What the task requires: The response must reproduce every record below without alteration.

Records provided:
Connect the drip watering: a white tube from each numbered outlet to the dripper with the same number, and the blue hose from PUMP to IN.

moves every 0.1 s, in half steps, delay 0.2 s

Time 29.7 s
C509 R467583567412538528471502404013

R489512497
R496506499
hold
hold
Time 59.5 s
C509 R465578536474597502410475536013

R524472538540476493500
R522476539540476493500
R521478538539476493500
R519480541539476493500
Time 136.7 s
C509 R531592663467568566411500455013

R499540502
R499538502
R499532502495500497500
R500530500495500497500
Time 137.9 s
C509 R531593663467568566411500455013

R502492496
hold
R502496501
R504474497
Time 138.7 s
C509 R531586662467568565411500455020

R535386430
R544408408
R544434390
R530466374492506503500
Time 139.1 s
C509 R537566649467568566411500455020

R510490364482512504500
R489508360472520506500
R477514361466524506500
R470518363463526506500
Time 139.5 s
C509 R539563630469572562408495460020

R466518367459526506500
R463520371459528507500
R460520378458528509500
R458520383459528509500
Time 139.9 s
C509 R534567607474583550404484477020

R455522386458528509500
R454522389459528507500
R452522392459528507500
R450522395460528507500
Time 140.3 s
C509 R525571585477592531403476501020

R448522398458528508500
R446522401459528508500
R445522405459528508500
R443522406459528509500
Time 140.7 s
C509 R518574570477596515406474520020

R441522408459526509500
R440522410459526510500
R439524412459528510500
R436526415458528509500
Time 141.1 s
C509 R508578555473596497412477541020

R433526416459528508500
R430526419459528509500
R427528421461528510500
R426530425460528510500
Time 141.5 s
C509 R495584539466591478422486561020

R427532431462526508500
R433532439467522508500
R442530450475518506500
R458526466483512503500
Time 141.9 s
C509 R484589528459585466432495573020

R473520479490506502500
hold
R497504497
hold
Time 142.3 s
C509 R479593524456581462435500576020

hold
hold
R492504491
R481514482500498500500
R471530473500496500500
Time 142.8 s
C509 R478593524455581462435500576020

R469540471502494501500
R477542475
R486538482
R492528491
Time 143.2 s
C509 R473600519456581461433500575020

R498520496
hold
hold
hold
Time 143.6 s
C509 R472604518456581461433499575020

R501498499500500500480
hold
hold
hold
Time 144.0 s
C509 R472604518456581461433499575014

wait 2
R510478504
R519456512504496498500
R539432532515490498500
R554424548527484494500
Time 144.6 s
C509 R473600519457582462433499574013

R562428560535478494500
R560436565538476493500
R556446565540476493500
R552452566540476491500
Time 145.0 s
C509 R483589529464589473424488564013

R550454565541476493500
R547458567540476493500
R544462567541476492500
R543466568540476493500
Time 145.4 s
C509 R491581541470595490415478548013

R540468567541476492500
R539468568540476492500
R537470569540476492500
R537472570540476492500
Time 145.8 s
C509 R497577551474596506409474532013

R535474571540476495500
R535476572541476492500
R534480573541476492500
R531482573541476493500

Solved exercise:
Connect the drip watering: a white tube from each numbered outlet to the dripper with the same number, and the blue hose from PUMP to IN.

moves every 0.1 s, in half steps, delay 0.2 s

Time 29.7 s
C509 R467583567412538528471502404013

R489512497
R496506499
hold
hold
Time 59.5 s
C509 R465578536474597502410475536013

R524472538540476493500
R522476539540476493500
R521478538539476493500
R519480541539476493500
Time 136.7 s
C509 R531592663467568566411500455013

R499540502
R499538502
R499532502495500497500
R500530500495500497500
Time 137.9 s
C509 R531593663467568566411500455013

R502492496
hold
R502496501
R504474497
Time 138.7 s
C509 R531586662467568565411500455020

R535386430
R544408408
R544434390
R530466374492506503500
Time 139.1 s
C509 R537566649467568566411500455020

R510490364482512504500
R489508360472520506500
R477514361466524506500
R470518363463526506500
Time 139.5 s
C509 R539563630469572562408495460020

R466518367459526506500
R463520371459528507500
R460520378458528509500
R458520383459528509500
Time 139.9 s
C509 R534567607474583550404484477020

R455522386458528509500
R454522389459528507500
R452522392459528507500
R450522395460528507500
Time 140.3 s
C509 R525571585477592531403476501020

R448522398458528508500
R446522401459528508500
R445522405459528508500
R443522406459528509500
Time 140.7 s
C509 R518574570477596515406474520020

R441522408459526509500
R440522410459526510500
R439524412459528510500
R436526415458528509500
Time 141.1 s
C509 R508578555473596497412477541020

R433526416459528508500
R430526419459528509500
R427528421461528510500
R426530425460528510500
Time 141.5 s
C509 R495584539466591478422486561020

R427532431462526508500
R433532439467522508500
R442530450475518506500
R458526466483512503500
Time 141.9 s
C509 R484589528459585466432495573020

R473520479490506502500
hold
R497504497
hold
Time 142.3 s
C509 R479593524456581462435500576020

hold
hold
R492504491
R481514482500498500500
R471530473500496500500
Time 142.8 s
C509 R478593524455581462435500576020

R469540471502494501500
R477542475
R486538482
R492528491
Time 143.2 s
C509 R473600519456581461433500575020

R498520496
hold
hold
hold
Time 143.6 s
C509 R472604518456581461433499575020

R501498499500500500480
hold
hold
hold
Time 144.0 s
C509 R472604518456581461433499575014

wait 2
R510478504
R519456512504496498500
R539432532515490498500
R554424548527484494500
Time 144.6 s
C509 R473600519457582462433499574013

R562428560535478494500
R560436565538476493500
R556446565540476493500
R552452566540476491500
Time 145.0 s
C509 R483589529464589473424488564013

R550454565541476493500
R547458567540476493500
R544462567541476492500
R543466568540476493500
Time 145.4 s
C509 R491581541470595490415478548013

R540468567541476492500
R539468568540476492500
R537470569540476492500
R537472570540476492500
Time 145.8 s
C509 R497577551474596506409474532013

R535474571540476495500
R535476572541476492500
R534480573541476492500
R531482573541476493500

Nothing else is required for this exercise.